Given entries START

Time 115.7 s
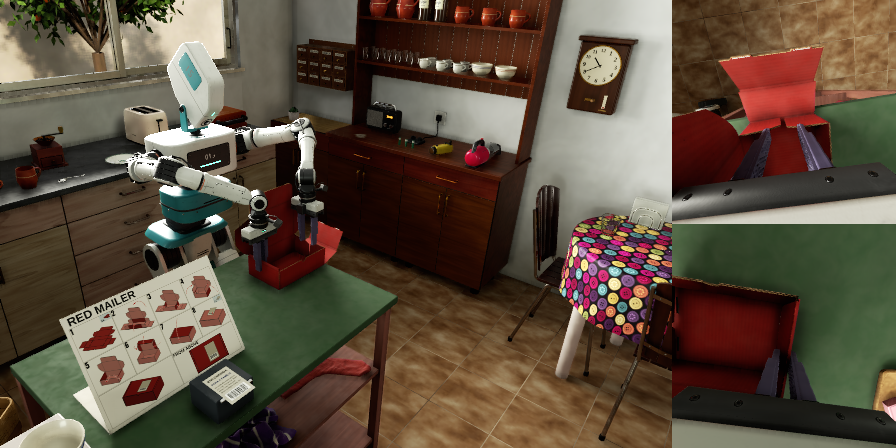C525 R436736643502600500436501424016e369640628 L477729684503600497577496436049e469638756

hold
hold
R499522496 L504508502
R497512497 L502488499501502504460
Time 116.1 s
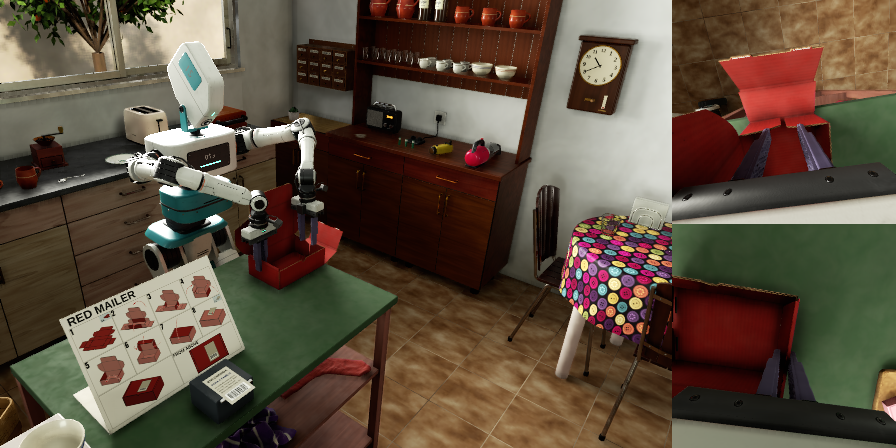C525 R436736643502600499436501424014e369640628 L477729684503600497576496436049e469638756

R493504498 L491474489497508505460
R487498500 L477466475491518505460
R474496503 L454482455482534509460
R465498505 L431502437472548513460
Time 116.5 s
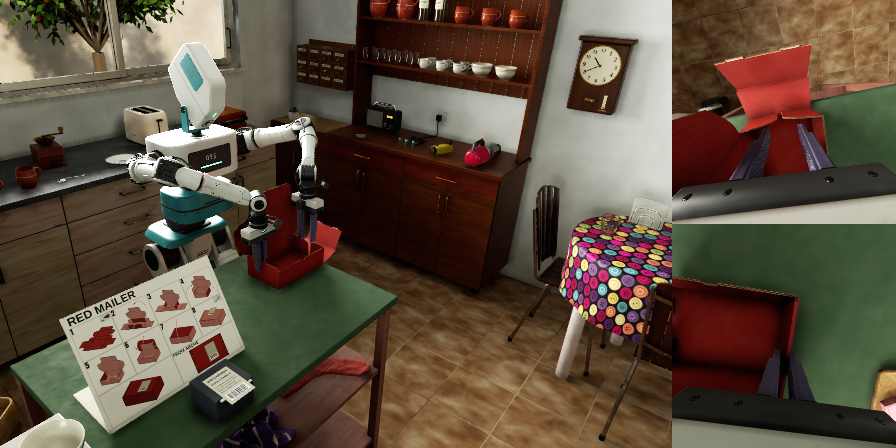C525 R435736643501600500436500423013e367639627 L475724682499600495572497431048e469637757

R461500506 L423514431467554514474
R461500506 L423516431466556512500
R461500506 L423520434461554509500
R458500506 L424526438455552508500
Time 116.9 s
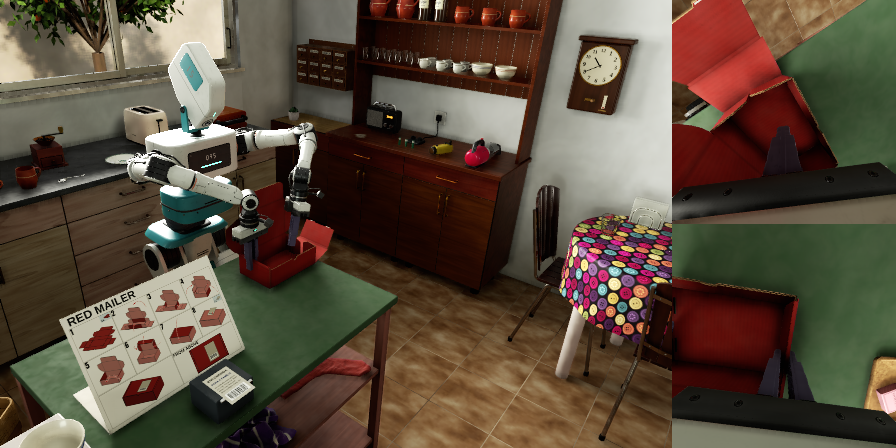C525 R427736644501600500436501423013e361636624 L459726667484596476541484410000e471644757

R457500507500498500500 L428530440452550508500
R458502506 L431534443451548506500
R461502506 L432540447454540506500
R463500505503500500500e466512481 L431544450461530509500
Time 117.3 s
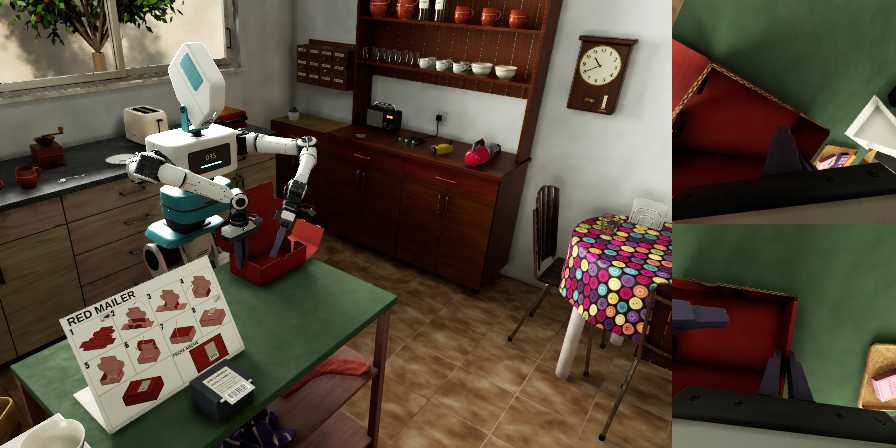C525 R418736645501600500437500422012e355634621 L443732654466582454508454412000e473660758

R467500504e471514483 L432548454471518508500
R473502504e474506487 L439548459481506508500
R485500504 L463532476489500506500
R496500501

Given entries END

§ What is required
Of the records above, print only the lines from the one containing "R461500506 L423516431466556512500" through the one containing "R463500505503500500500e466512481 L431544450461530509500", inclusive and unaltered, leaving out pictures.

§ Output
R461500506 L423516431466556512500
R461500506 L423520434461554509500
R458500506 L424526438455552508500
Time 116.9 s
C525 R427736644501600500436501423013e361636624 L459726667484596476541484410000e471644757

R457500507500498500500 L428530440452550508500
R458502506 L431534443451548506500
R461502506 L432540447454540506500
R463500505503500500500e466512481 L431544450461530509500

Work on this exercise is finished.